The Presidents speech is so far as I am informed generally approved—The Senate appears to be firm—all the matters recommended are referred to Committees, except that respecting further Revenue.

We hear nothing from Europe since I wrote last, except that Cadiz is closely blockaded by a British fleet. With a respectful remembrance of Mrs Washington, I remain Dear Sir, your obedient servant

Oliv. Wolcott jr

ALS, DLC:GW; copy, CtHi: Oliver Wolcott, Jr., Papers.

1No letter from GW to Wolcott of 26 May has been found, but this letter from Wolcott appears to be written in response to GW’s letter of 29 May.

2For the dealings of GW and his Pennsylvania land agent James Ross with Israel Shreve as purchaser of Washington’s Bottom, see Timothy Pickering to GW, 21 April, n. 1. Ross in 1796 completed for GW the sale of GW’s 2,813–acre Millers Run property in Washington County, Pa., for $12,000, to Col. Matthew Ritchie with Alexander Addison as a silent partner. See Ross to GW, 11 Sept. 1795, 15 April, 18 Aug. 1796. William Crawford surveyed for GW the tract on Millers Run, a tributary of Chartiers Creek, in 1771, for which GW obtained a patent in July 1774. For GW’s problems with squatters on his Millers Run land, see the editorial note in Thomas Smith to GW, 9 Feb. 1785.

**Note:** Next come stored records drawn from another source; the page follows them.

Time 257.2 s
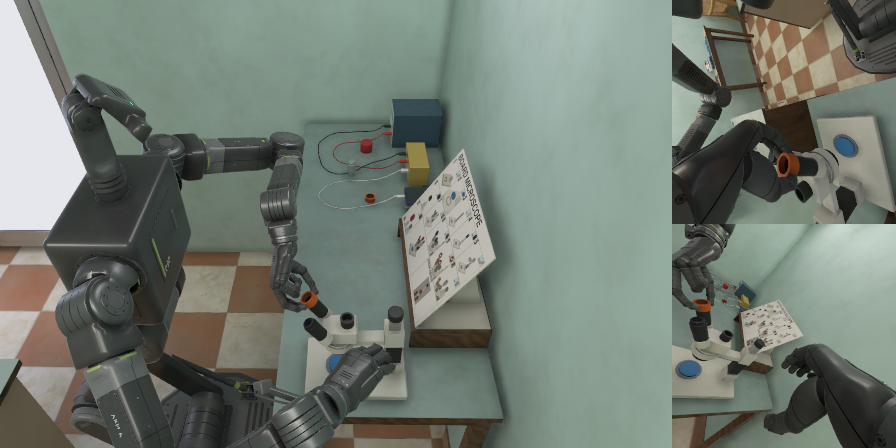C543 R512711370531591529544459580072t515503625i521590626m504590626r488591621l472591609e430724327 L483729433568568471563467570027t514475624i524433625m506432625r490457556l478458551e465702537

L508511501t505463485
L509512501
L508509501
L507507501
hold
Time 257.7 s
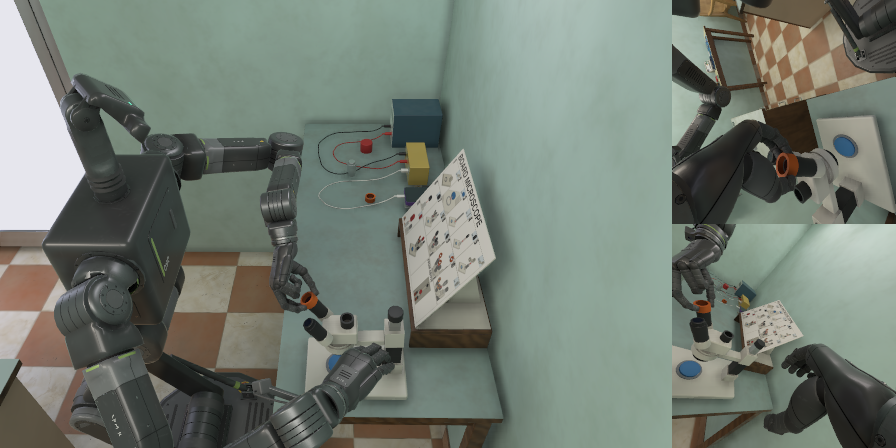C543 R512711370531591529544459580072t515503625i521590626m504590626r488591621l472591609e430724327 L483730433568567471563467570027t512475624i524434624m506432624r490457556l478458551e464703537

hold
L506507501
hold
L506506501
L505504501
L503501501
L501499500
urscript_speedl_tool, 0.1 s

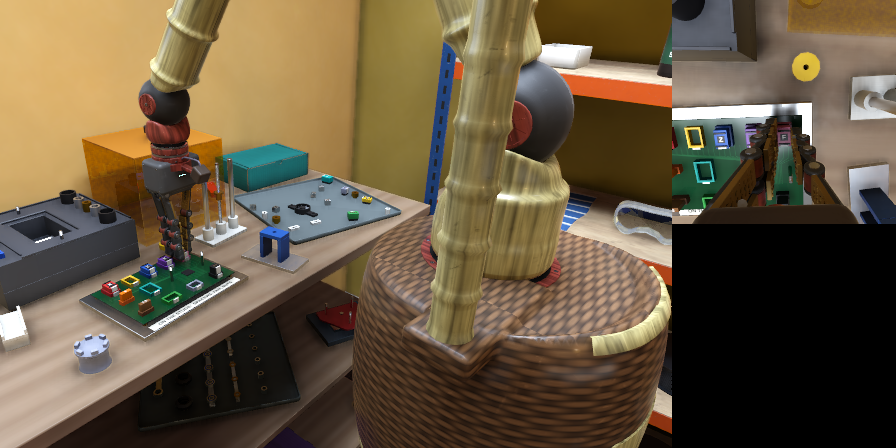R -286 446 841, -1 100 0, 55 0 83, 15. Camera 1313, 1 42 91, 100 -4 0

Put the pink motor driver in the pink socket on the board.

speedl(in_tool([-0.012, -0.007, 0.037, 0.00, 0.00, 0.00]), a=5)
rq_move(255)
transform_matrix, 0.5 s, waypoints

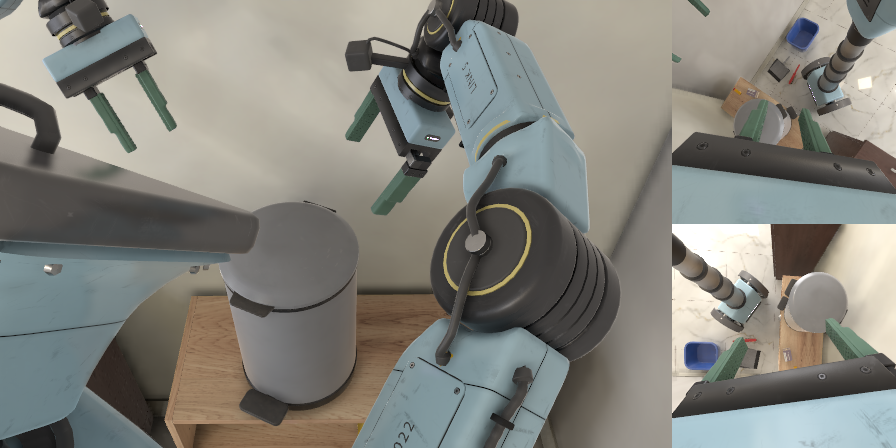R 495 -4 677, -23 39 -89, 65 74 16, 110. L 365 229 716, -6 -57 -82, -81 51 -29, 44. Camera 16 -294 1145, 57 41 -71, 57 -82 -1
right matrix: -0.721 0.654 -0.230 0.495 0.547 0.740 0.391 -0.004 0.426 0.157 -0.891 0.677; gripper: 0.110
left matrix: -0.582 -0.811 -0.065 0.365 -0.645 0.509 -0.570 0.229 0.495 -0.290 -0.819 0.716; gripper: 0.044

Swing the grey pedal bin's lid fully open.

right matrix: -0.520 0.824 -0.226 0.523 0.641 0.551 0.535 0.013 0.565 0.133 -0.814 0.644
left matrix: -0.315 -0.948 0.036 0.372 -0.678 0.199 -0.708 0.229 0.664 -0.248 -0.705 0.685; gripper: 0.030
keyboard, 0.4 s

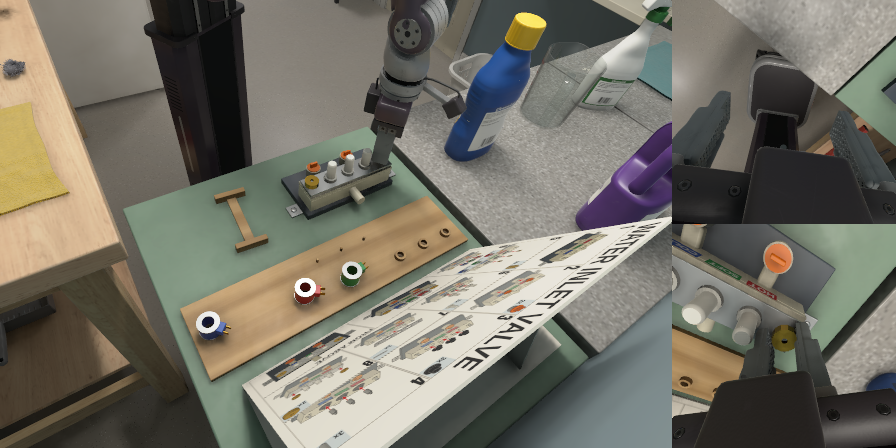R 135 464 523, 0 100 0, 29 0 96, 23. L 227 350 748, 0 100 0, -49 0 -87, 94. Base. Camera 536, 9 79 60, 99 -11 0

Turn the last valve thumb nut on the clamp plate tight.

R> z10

3The U.S. House of Representatives debated its answer to the president’s speech of 16 May regarding France and American defense policy from 22 May until 3 June when it delivered its response to Adams (Annals of Congress description begins Joseph Gales, Sr., comp. The Debates and Proceedings in the Congress of the United States; with an Appendix, Containing Important State Papers and Public Documents, and All the Laws of a Public Nature. 42 vols. Washington, D.C., 1834–56. description ends , 5th Cong., 1st sess., 67–238). For the amendment offered by Speaker of the House Jonathan Dayton (1760–1824) of New Jersey, see ibid., 199–206.